This proves that the plpython function affects the transaction counter
much more. Does anyone know why? Is there anything I can do about it?

What's interesting it happens only if the function called by plpyhon makes
changes to DB. When I replace `INSERT INTO insert_rows_table SELECT i;`
with `SELECT i` both plpython and plpgsql functions behave the same.
Regards,

Michał Albrycht

--
Death to <Redacted>, and butter sauce.
Don't boil me, I'm still alive.
<Redacted> lobster!

#3Tom Lane
tgl@sss.pgh.pa.us
In reply to: Michał Albrycht (#1)
Re: Why plpython functions increase transaction counter much more then plpgsql functions?
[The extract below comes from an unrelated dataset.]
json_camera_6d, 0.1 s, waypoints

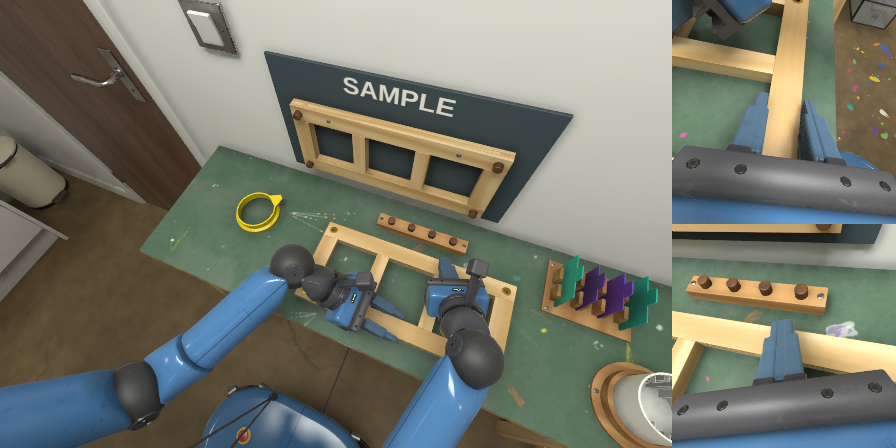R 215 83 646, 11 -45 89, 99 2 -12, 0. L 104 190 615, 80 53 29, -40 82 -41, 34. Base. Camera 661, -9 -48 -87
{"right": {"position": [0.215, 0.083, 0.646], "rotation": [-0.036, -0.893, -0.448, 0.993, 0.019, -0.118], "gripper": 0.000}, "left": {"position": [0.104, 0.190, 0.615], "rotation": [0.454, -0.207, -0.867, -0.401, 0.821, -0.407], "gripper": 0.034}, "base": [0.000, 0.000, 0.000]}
=?UTF-8?Q?Micha=C5=82_Albrycht?= <michalalbrycht@gmail.com> writes:

This proves that the plpython function affects the transaction counter much
more. Does anyone know why?

A quick look at PLy_spi_execute_query shows that it runs each command
in a subtransaction. It pretty much has to, because the coding rules
for a Python method don't permit it to just longjmp out of the Python
interpreter, so it has to set up a subtransaction so it can catch any
error. In this example, each subtransaction will consume an XID.

The plpgsql example is different because it doesn't trap errors,
hence no subtransaction needed, and all the rows will get inserted
under the XID of the outer command's main transaction. If you were
to wrap the insert_row_to_db call in BEGIN ... EXCEPTION then it'd
consume the same number of XIDs as plpython, for the same reason.

Is there anything I can do about it?

Batch the DB updates, perhaps?

What's interesting it happens only if the function called by plpyhon makes
changes to DB.

Totally unsurprising. XIDs are acquired only when the current
transaction or subtransaction first needs to change the DB.

regards, tom lane

#4Michał Albrycht
michalalbrycht@gmail.com
In reply to: Tom Lane (#3)
Re: Why plpython functions increase transaction counter much more then plpgsql functions?

A quick look at PLy_spi_execute_query shows that it runs each command
in a subtransaction. It pretty much has to, because the coding rules
for a Python method don't permit it to just longjmp out of the Python
interpreter, so it has to set up a subtransaction so it can catch any
error. In this example, each subtransaction will consume an XID.

That makes sense. Thank you very much.

Regards,

Michał Albrycht